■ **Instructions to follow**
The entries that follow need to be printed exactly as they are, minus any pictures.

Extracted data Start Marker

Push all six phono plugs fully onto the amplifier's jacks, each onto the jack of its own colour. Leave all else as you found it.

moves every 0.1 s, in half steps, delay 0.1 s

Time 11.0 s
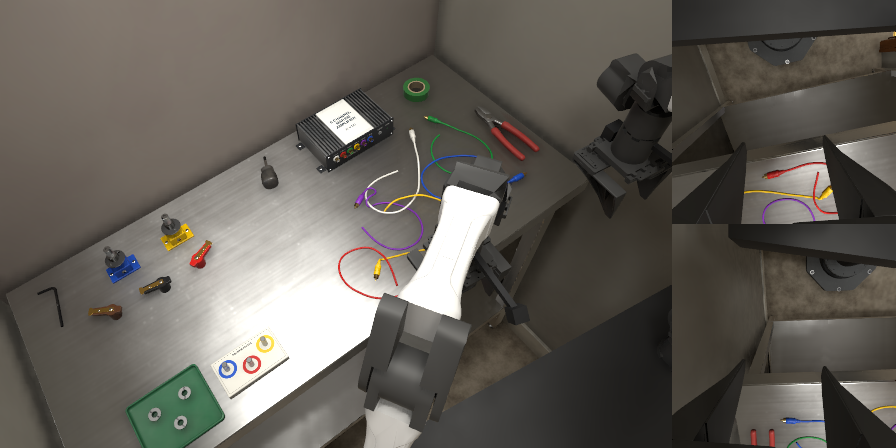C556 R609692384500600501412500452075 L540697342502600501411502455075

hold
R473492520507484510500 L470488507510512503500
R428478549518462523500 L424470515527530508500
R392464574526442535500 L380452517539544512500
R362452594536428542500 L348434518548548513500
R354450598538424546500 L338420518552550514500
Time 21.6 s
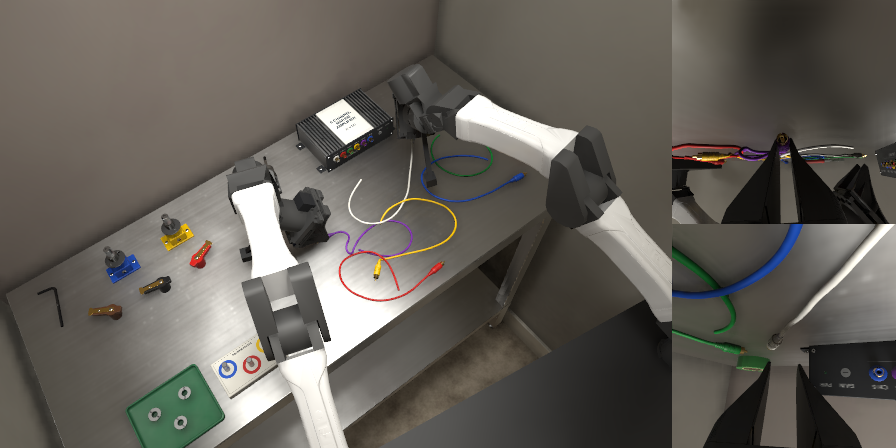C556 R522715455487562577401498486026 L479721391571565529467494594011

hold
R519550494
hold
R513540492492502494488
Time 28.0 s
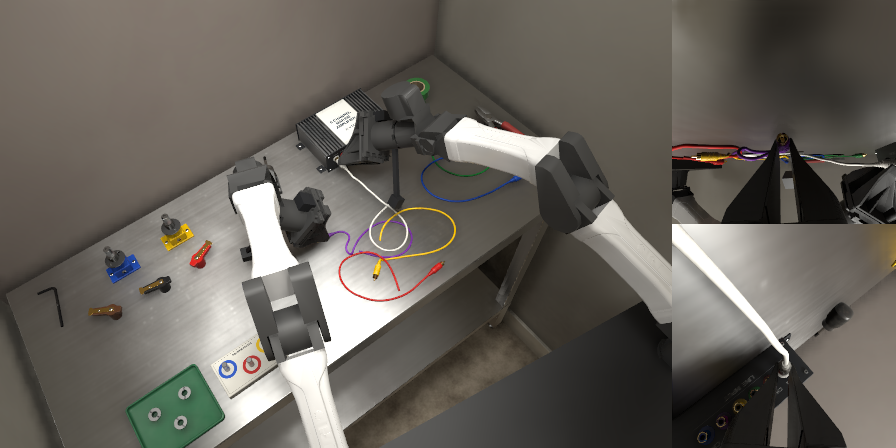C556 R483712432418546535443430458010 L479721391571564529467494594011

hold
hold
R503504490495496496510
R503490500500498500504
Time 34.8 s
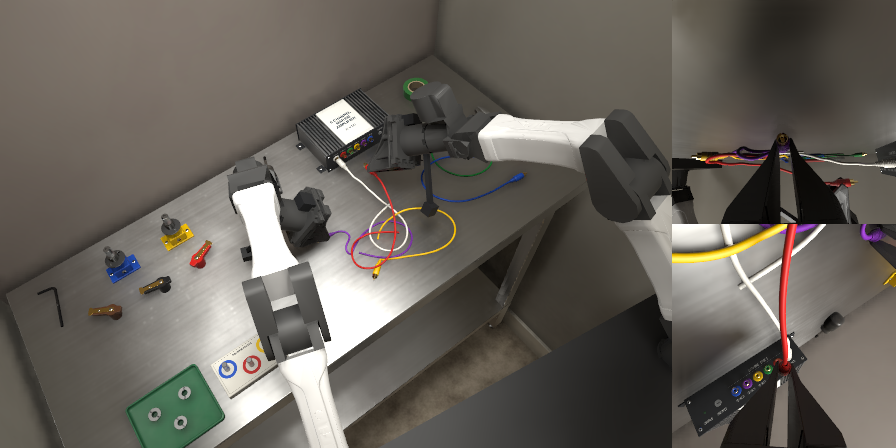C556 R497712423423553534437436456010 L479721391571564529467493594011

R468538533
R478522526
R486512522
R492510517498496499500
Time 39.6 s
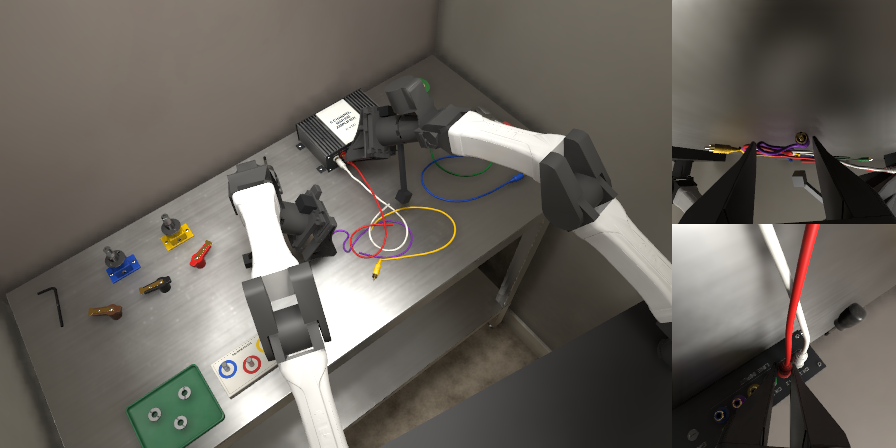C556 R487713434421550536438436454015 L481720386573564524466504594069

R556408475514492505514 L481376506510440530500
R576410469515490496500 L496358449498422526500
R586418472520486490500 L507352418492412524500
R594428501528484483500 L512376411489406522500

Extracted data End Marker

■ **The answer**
Push all six phono plugs fully onto the amplifier's jacks, each onto the jack of its own colour. Leave all else as you found it.

moves every 0.1 s, in half steps, delay 0.1 s

Time 11.0 s
C556 R609692384500600501412500452075 L540697342502600501411502455075

hold
R473492520507484510500 L470488507510512503500
R428478549518462523500 L424470515527530508500
R392464574526442535500 L380452517539544512500
R362452594536428542500 L348434518548548513500
R354450598538424546500 L338420518552550514500
Time 21.6 s
C556 R522715455487562577401498486026 L479721391571565529467494594011

hold
R519550494
hold
R513540492492502494488
Time 28.0 s
C556 R483712432418546535443430458010 L479721391571564529467494594011

hold
hold
R503504490495496496510
R503490500500498500504
Time 34.8 s
C556 R497712423423553534437436456010 L479721391571564529467493594011

R468538533
R478522526
R486512522
R492510517498496499500
Time 39.6 s
C556 R487713434421550536438436454015 L481720386573564524466504594069

R556408475514492505514 L481376506510440530500
R576410469515490496500 L496358449498422526500
R586418472520486490500 L507352418492412524500
R594428501528484483500 L512376411489406522500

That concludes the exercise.